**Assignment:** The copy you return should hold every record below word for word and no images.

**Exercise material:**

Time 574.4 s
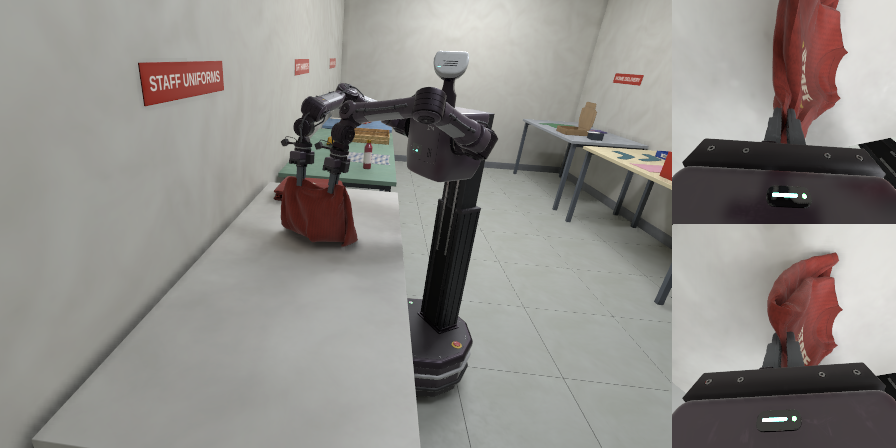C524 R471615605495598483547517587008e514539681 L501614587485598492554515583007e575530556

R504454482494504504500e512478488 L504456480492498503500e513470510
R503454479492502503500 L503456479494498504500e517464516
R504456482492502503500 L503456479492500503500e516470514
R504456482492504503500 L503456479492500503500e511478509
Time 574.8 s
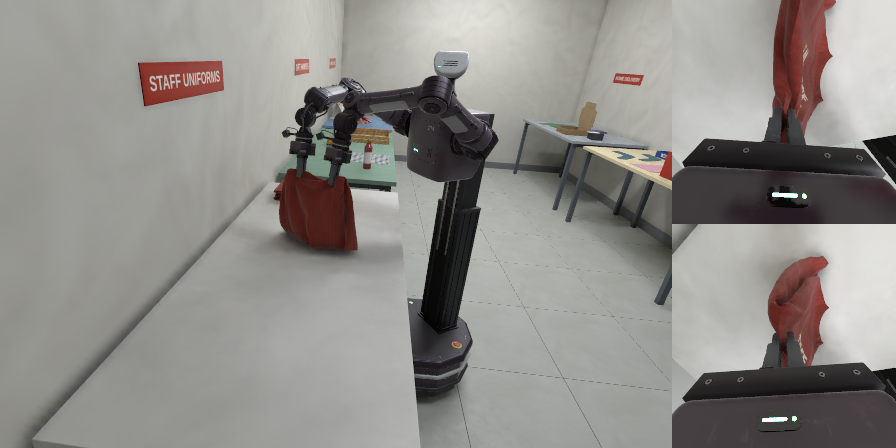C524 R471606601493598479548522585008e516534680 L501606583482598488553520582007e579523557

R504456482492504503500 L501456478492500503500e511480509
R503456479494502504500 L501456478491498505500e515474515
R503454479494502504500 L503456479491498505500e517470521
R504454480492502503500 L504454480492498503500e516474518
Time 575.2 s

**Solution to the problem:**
Time 574.4 s
C524 R471615605495598483547517587008e514539681 L501614587485598492554515583007e575530556

R504454482494504504500e512478488 L504456480492498503500e513470510
R503454479492502503500 L503456479494498504500e517464516
R504456482492502503500 L503456479492500503500e516470514
R504456482492504503500 L503456479492500503500e511478509
Time 574.8 s
C524 R471606601493598479548522585008e516534680 L501606583482598488553520582007e579523557

R504456482492504503500 L501456478492500503500e511480509
R503456479494502504500 L501456478491498505500e515474515
R503454479494502504500 L503456479491498505500e517470521
R504454480492502503500 L504454480492498503500e516474518
Time 575.2 s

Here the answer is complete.